In my experience, it is very difficult to get a case just right the first time around. After teaching it once or twice, one often finds gaps in the data presented or discovers that an undue amount of strenuous data, questions, or concerns have arise that have not been addressed properly or clearly enough in the original draft of the case. At Harvard, typically only one in five or six cases would turn out to be stimulating and usable over a long period of time. After teaching a case once or twice, one can usually tell if it is going to “work” or not. Sometimes I have been pleasantly surprised after teaching a case that I didn’t think would work, and it did. Usually, it’s the other way around; a case looks interesting, but somehow the data, the setting, or the set of issues are not compelling to the readers.

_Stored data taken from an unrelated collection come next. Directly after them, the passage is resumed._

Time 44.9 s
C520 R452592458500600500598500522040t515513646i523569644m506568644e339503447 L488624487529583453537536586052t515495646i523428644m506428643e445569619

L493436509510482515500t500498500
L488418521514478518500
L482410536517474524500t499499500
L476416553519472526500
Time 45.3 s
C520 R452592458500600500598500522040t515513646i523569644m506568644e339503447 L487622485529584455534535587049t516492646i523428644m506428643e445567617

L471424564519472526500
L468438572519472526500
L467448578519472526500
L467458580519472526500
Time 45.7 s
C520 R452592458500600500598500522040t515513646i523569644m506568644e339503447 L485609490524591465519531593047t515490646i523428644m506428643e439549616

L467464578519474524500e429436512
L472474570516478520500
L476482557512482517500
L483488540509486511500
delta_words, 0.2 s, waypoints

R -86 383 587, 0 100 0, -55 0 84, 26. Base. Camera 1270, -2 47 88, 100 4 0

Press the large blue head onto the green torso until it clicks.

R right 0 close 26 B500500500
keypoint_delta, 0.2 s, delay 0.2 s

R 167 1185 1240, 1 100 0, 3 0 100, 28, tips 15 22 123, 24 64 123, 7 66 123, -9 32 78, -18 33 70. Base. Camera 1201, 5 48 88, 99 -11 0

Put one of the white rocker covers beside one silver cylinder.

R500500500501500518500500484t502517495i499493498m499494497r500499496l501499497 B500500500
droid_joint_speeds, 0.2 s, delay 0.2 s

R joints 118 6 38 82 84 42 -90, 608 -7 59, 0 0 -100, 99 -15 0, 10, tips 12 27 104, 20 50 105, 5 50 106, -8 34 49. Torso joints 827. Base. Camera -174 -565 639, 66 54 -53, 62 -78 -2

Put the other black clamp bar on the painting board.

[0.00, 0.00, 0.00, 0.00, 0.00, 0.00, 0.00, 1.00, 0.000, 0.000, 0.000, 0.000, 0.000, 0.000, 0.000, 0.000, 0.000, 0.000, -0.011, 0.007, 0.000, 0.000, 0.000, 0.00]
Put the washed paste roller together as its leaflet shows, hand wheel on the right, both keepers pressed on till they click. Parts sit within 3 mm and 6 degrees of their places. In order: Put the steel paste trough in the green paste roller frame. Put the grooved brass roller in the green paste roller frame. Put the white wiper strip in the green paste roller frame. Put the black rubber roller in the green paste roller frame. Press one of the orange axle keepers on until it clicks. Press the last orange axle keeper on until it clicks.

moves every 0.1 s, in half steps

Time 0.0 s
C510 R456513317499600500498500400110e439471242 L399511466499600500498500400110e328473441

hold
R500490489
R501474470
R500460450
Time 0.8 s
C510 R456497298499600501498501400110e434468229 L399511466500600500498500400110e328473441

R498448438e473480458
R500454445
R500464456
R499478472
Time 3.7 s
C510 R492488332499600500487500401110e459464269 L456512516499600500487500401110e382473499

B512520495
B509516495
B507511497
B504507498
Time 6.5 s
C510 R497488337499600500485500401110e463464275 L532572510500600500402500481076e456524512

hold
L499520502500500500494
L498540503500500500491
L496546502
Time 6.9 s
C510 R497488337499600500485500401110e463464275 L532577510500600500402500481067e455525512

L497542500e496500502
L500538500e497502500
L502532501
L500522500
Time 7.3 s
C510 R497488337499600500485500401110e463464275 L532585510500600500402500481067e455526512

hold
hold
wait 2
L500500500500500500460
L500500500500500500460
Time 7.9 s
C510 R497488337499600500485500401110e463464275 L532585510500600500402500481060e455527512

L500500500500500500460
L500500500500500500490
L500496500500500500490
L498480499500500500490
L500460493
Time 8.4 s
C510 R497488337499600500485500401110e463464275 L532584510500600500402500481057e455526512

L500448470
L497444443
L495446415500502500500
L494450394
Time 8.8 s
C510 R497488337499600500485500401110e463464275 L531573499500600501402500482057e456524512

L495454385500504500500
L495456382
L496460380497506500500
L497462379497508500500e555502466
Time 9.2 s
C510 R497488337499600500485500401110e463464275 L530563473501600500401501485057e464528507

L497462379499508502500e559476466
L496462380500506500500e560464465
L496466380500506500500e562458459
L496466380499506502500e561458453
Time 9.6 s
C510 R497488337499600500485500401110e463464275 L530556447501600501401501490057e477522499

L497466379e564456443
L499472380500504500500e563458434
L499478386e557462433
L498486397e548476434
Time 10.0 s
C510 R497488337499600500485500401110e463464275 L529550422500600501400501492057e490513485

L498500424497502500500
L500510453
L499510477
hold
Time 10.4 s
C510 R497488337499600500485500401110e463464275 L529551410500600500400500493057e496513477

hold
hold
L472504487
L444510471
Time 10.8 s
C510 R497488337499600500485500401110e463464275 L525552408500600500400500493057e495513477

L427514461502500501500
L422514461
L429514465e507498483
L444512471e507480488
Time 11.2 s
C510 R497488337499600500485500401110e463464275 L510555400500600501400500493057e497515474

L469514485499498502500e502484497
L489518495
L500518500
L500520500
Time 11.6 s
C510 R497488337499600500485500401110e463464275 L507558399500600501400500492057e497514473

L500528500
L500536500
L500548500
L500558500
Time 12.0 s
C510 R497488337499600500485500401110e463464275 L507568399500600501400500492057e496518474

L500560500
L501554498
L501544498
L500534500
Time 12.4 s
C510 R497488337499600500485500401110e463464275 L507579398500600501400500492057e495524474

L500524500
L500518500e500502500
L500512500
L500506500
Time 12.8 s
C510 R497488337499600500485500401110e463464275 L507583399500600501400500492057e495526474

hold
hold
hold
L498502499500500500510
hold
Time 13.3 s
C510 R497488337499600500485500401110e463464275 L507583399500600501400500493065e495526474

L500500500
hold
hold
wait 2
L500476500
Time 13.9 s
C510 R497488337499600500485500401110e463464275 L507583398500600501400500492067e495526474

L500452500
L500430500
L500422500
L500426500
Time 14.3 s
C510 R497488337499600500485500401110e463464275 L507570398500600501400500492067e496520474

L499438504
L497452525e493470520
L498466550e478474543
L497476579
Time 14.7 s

We encourage case writers to keep careful notes, following the first and second teachings of a new case, to find ways to improve it. Sometimes it means shortening the case, sometimes changing the style, sometimes adding new data, and sometimes refocusing the main topic. At Darden Business Publishing, there is a standardized process for introducing and revising cases in the case registration system. Each case is registered with a signed release form from the company, an abstract, and a teaching note. When revisions are made to cases, the revision date is noted on the front page so that teachers and students alike can be sure they have the latest version. When simply revising already- released information, a new release from the company is usually not necessary. However, if substantial changes are made to the content, it is recommended that one go back to the original signer and request a review.

Teaching Notes

We believe that all cases available for broad distribution should be accompanied by a teaching note that presents the author’s view and experience of how the case can and should be used. Although many cases will have a variety of topical threads running through them, a teaching note can select one and outline a cohesive method of teaching that set of materials. A well-written teaching note can save both new and experienced instructors a great deal of preparation time.